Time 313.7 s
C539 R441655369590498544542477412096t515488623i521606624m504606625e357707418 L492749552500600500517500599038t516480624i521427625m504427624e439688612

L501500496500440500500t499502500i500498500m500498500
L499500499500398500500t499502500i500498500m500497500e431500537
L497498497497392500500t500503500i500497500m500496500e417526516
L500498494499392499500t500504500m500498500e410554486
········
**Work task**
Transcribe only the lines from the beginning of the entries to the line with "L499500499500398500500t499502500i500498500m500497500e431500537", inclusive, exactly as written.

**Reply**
Time 313.7 s
C539 R441655369590498544542477412096t515488623i521606624m504606625e357707418 L492749552500600500517500599038t516480624i521427625m504427624e439688612

L501500496500440500500t499502500i500498500m500498500
L499500499500398500500t499502500i500498500m500497500e431500537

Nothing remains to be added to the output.